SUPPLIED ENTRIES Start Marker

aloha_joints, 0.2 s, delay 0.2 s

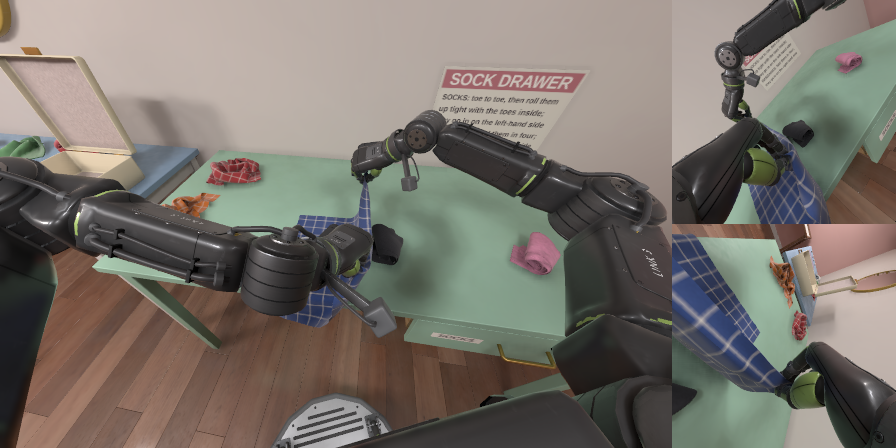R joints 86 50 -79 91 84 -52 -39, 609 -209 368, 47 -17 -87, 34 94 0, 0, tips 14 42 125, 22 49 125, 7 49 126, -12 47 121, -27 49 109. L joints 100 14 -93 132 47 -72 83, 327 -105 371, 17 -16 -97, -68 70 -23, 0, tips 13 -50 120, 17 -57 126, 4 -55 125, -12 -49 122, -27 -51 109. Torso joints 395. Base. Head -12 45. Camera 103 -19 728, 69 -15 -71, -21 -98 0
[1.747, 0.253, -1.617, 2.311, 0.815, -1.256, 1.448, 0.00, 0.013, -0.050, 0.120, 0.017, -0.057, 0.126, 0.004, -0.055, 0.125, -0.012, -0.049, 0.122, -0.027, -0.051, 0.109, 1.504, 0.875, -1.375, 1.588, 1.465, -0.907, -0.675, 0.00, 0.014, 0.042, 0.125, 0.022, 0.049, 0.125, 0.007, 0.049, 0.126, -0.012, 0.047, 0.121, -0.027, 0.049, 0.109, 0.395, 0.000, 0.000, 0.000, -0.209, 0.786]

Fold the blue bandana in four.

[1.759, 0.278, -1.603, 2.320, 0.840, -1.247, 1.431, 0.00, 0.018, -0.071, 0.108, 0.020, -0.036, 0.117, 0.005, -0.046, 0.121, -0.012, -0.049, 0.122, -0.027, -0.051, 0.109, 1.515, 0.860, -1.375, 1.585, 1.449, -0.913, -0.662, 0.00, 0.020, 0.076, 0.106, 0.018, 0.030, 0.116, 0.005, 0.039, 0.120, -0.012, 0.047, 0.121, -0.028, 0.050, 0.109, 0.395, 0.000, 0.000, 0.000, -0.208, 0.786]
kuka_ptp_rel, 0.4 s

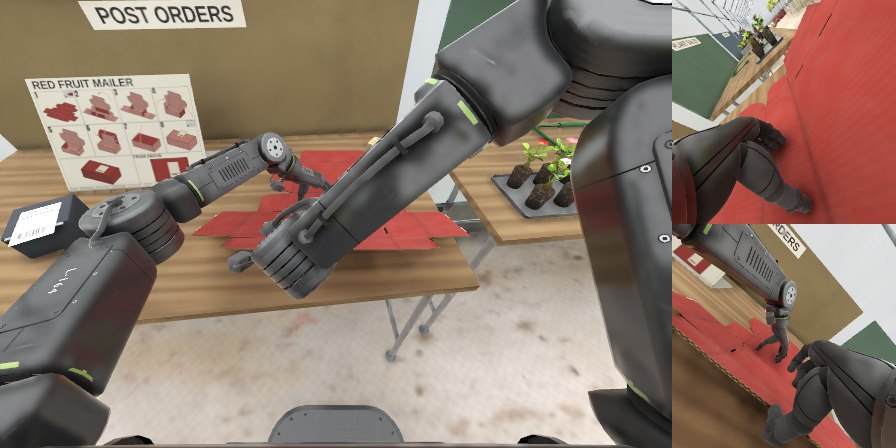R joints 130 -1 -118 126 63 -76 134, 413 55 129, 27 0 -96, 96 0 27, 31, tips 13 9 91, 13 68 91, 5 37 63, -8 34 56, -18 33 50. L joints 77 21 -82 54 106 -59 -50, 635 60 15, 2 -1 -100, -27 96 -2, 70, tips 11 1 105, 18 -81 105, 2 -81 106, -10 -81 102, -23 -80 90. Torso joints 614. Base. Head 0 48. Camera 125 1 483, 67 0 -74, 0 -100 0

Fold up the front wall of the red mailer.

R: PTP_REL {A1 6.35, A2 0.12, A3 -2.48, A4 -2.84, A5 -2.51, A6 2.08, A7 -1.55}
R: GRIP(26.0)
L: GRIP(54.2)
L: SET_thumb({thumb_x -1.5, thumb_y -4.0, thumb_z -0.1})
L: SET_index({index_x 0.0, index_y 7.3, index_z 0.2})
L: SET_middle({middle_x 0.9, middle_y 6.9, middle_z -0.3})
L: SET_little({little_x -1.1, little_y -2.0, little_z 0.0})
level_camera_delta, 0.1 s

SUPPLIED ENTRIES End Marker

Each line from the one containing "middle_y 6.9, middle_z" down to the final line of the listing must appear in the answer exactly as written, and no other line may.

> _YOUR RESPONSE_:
L: SET_middle({middle_x 0.9, middle_y 6.9, middle_z -0.3})
L: SET_little({little_x -1.1, little_y -2.0, little_z 0.0})
level_camera_delta, 0.1 s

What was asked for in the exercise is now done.